In his exhibition text, Anthony Huberman, the Director and Chief Curator of CCA Wattis Institute, writes:

== Awards and fellowships ==
In 2024 Guyer was awarded a John Simon Guggenheim Fellowship. Other awards include: Tosa Studio Award: Finalist Award (2018), Foundation for Contemporary Arts Emergency Grant (2012), Sites ReSeen Grant, New York State Council on the Arts (2006), Fellowship, John Anson Kittredge Foundation (2002), Artist in Residence Grant, California Arts Council (1997, 1996, 1995), Murphy and Cadogan, Fellowship in the Fine Arts, San Francisco Foundation (1987)

==Selected exhibitions==
Guyer has had solo and two-person exhibitions at Petrine, Paris, France; The David Ireland House | 500 Capp Street, San Francisco, CA; Wattis Institute for Contemporary Arts, San Francisco, CA; Bibeau Krueger, New York, NY; staircase gallery, San Francisco, CA; odium fati, San Francisco, CA; Greg Kucera Gallery, Seattle, WA; lumber room, Portland, OR; and The Shaker Museum Mount Lebanon, New Lebanon, NY and other venues.
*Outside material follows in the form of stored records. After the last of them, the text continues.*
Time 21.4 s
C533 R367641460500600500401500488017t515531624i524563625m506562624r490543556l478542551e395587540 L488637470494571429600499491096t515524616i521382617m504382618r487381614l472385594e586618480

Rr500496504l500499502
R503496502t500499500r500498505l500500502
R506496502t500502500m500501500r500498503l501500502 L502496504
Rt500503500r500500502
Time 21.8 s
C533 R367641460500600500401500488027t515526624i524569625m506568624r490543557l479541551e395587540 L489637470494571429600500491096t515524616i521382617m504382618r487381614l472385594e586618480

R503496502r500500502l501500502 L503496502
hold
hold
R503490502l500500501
Guyer has participated in group shows at the UC Berkeley Art Museum and Pacific Film Archive; Kiang Malingue, New York, NY; Feature Inc., New York, NY; Peter Blum Gallery, New York, NY; Greg Kucera Gallery, Seattle, WA; lumber room, Portland, OR; Douglas F. Cooley Memorial Art Gallery, Reed College, Portland, OR; Gallery Joe, Philadelphia, PA; PLUSkunst, Düsseldorf, Germany and other venues.

==Collections==
Guyer's work is held in permanent collections including: The Metropolitan Museum of Art, Columbia University Rare Book & Manuscript Library, Harvard University Modern Books & Manuscripts Collection, Reed College Art Collection, San Francisco Museum of Modern Art, Shaker Museum Mount Lebanon, Stanford University Special Collections, UC Berkeley Art Museum and Pacific Film Archive, Yale University Beinecke Rare Book & Manuscript Library.
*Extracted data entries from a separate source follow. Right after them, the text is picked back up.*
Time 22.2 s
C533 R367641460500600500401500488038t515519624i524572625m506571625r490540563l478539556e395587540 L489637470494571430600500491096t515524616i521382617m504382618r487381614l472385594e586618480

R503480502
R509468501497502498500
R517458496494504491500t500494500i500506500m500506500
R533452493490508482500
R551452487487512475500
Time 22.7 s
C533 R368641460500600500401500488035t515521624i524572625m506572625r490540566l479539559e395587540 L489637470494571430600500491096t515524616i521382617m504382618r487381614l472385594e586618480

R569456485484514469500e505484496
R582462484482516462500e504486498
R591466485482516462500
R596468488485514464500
== Collaborative projects ==
Léonie Guyer, Paul Kos, and Isabelle Sorrell. Exquisite Mummies. San Francisco, CA: Anglim/Trimble, 2024. Artist intervention and exhibition.
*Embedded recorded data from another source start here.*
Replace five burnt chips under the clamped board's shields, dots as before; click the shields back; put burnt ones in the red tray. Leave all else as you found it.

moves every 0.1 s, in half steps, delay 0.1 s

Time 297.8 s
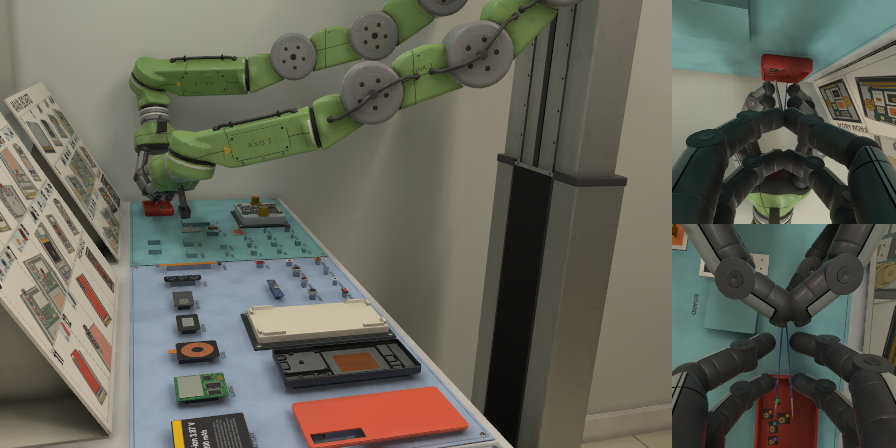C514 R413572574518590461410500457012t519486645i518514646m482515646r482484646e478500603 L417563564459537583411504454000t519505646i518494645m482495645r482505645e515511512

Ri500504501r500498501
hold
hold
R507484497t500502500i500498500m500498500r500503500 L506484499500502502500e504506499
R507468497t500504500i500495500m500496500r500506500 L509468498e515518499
Bill Berkson (poetry) and Léonie Guyer (drawings). Not an Exit. Fairfax, CA: Jungle Garden Press, 2010

Franck André Jamme (poetry) and Léonie Guyer (drawings). Mantra Box. Paris, France: Festina Lente, 2009

==Teaching==
Guyer has taught at the San Francisco Art Institute, California College of the Arts, UC Berkeley, San José State University and elsewhere. She lives and works in San Francisco.